我們不想成為一家大公司。我們希望成為最好的公司,而成為最好的小型企業要比成為最好的大型企業要容易多了。我們必須實施自我節制。有時可能要犧牲公司某個部門的成長,好讓另一部門成長。另外一項重點就是我們也必須要清楚了解這個「實驗」的界線為何,而且只能在這界線範圍內活動,因為我們了解,一旦超出了界線,那我們想要擁有的這種公司就會逝去。
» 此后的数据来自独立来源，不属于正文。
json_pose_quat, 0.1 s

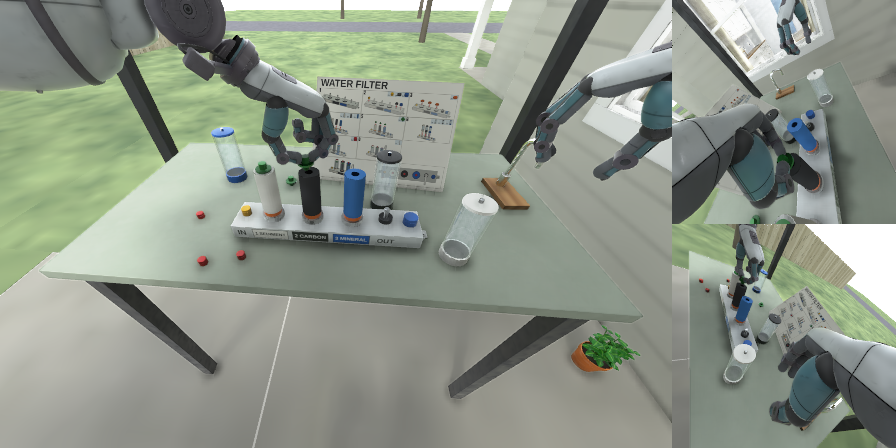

緩慢或接近零的成長率,就代表必須讓每年工作都更有效率,才能為公司帶來利潤。我們跟政府不一樣,不能依靠成長中的經濟來「燒掉不必要的脂肪」。當公司以每年十或二十%的速率成長時,會比較容易獲利。而我們公司靠著改良產品品質、將營運效率最大化,以及量入為出,讓公司每年只以幾個百分點成長,卻還是可以持續獲利。
我們對未來情勢抱持悲觀態度,因為現在全球經濟的基礎建立在有限資源和無止境地消費、拋棄那些通常沒用的商品上,所以我們不但希望公司無需操作財務槓桿,也希望達到零負債的目標。
債務極低或是資金中包含現金的公司,就可以在機會現身時利用那些機會,或投資成立新事業,而且也無須背負更多債務或尋找外部投資者。
現在這個時代,變化發生的速度都十分迅速,因此所有策略計畫都必須至少每年做一次更新。許多日本公司都不做年度預算計畫,而是每六個月就做一次新預算計畫。以我們來說,最沒有彈性的計畫就是由中央訂出的規劃。這種計畫帶有某種死板、官僚的意味,而且忽略了所有改變中的現實情況。預算計畫可以是極有價值的指導原則和規劃工具,也可以是威脅。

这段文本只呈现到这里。